Analytical Considerations
The limitations to the use of the jSFS to summarize genomic data should be recognized. As described above, when we summarized our data into a single jSFS, we downsampled data so that every SNP was included in each individual in the jSFS. We note that doing this required us to forfeit a considerable amount of data (Table 2). We performed a sensitivity analysis on the use of the jSFS by constructing three different dataset sizes, of 100 jSFS each, for each species, Thuja plicata andTsuga heterophylla (Table 2), which resulted in 100 model predictions per species, per dataset (Fig. 5). The biggest discrepancy in the entire inference is within the Tsuga heterophyllaprediction, where a different demographic history is supported by the jSFS that included more individuals and fewer SNPs, and the jSFS with the most SNPs and fewest individuals (Fig. 5). While the two models supported are generally consistent with our overall inference of pre-Pleistocene divergence followed by secondary contact, they differ in the presence of a population bottleneck during the Pleistocene and subsequent population expansion after the last glacial retreat. The difference in the model support for western hemlock across downsampling regimes could be due to the dataset with more SNPs being able to estimate the bottleneck and expansion parameters more effectively, and therefore showing strong support for that model. Conversely, the information in the dataset with fewer SNPs may have just been insufficient to estimate those parameters. For the purposes of our study more data is not necessary, but for future and more precise demographic parameter inference, this may be the case.

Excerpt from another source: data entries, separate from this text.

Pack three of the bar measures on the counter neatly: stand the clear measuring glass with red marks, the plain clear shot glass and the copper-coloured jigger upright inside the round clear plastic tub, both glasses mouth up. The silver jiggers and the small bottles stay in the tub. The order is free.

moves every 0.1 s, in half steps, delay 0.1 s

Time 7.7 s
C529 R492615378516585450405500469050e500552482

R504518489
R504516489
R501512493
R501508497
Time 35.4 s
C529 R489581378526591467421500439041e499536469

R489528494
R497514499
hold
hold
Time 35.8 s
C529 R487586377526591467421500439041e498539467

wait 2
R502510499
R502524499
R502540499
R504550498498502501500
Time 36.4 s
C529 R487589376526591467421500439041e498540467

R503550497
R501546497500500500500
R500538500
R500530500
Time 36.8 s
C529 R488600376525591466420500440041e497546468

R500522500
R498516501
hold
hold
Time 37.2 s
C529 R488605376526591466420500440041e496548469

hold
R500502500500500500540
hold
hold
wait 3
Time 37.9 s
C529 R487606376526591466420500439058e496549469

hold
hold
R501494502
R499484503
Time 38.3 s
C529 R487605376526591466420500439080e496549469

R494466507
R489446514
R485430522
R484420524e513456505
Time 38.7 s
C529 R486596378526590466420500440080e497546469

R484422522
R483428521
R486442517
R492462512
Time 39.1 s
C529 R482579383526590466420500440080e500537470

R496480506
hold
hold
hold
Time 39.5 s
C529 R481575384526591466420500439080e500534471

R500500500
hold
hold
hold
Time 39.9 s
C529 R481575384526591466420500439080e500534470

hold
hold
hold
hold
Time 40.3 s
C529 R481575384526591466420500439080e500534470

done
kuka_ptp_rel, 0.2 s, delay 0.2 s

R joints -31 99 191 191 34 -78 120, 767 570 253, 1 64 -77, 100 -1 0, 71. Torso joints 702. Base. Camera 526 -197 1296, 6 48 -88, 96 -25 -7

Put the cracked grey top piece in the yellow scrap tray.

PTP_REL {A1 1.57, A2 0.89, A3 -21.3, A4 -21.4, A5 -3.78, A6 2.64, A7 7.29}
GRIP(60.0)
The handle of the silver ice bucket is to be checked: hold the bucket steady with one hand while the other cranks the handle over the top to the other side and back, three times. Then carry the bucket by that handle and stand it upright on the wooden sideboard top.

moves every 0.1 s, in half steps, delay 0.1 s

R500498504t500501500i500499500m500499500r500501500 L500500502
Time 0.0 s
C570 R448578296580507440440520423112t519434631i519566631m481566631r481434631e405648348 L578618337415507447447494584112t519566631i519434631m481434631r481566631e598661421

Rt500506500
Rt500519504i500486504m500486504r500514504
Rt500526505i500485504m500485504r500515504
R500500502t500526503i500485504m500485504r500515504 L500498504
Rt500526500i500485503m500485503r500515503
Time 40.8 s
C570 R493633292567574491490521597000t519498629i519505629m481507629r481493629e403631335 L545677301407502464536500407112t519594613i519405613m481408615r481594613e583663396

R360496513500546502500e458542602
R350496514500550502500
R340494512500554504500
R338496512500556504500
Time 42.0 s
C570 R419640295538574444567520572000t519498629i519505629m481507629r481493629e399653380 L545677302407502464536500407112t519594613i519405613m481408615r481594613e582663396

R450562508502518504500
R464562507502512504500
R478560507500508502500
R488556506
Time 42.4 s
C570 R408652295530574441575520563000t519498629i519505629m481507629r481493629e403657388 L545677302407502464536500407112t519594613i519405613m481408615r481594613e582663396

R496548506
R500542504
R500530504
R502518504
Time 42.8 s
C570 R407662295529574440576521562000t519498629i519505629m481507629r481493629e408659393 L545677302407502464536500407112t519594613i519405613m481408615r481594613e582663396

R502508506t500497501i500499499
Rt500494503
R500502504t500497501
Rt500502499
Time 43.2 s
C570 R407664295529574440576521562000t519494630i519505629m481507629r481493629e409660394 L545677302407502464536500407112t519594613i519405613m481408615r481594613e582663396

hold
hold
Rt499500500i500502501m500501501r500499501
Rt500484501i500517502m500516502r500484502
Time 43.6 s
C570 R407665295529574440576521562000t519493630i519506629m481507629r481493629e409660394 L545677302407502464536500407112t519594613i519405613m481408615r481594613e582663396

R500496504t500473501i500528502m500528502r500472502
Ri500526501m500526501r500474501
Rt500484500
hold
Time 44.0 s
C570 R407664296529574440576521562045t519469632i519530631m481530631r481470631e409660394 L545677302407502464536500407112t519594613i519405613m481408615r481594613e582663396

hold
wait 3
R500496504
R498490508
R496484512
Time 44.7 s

Our model-selection procedure supports, for both western redcedar and western hemlock, a pre-Pleistocene divergence event, followed by secondary gene flow between the populations. The approach used here for model selection using Random Forest and the jSFS (Smith et al. 2017, Smith & Carsten 2020) had yet to be tested using plant species or demographic models of this complexity. This is a likelihood-free approach that is based on simulating allelic data while accounting for coalescent stochasticity and demographic processes. Model selection, both in general and when implemented with machine-learning as employed here, is as accurate as the data are distinct in model space. This means that we should be able to assess if the empirical data are insufficient to distinguish among these models, which is indicated by the classifier’s error rates. Indeed, our simulations indicated that the genomic signatures of the class of four recent dispersal models (Models H-K, Fig. 2) are not differentiable from each other (Fig S4). This is most likely due to the recent divergence time between the coast and inland populations resulting in low resolution of the distinct migration patterns those models are simulated under. However, all hypotheses positing post-Pleistocene dispersal, regardless of migration pattern, are well-differentiated from those positing a pre-Pleistocene dispersal, or specifically the persistence of disjunct coastal and inland populations through the Pleistocene (Fig S4). Additionally, when we pool the recent dispersal models into a general recent dispersal model, our data show that the error rates in all of our classifiers are extremely low, indicating high confidence in our classifier and high information content in data with respect to distinguishing among the final eight demographic scenarios we propose (Fig. 4). Again, the power of the machine learning classifier depends on how distinct the data are in model space and models can be very simple or very complex, which all influences the power of the classifier.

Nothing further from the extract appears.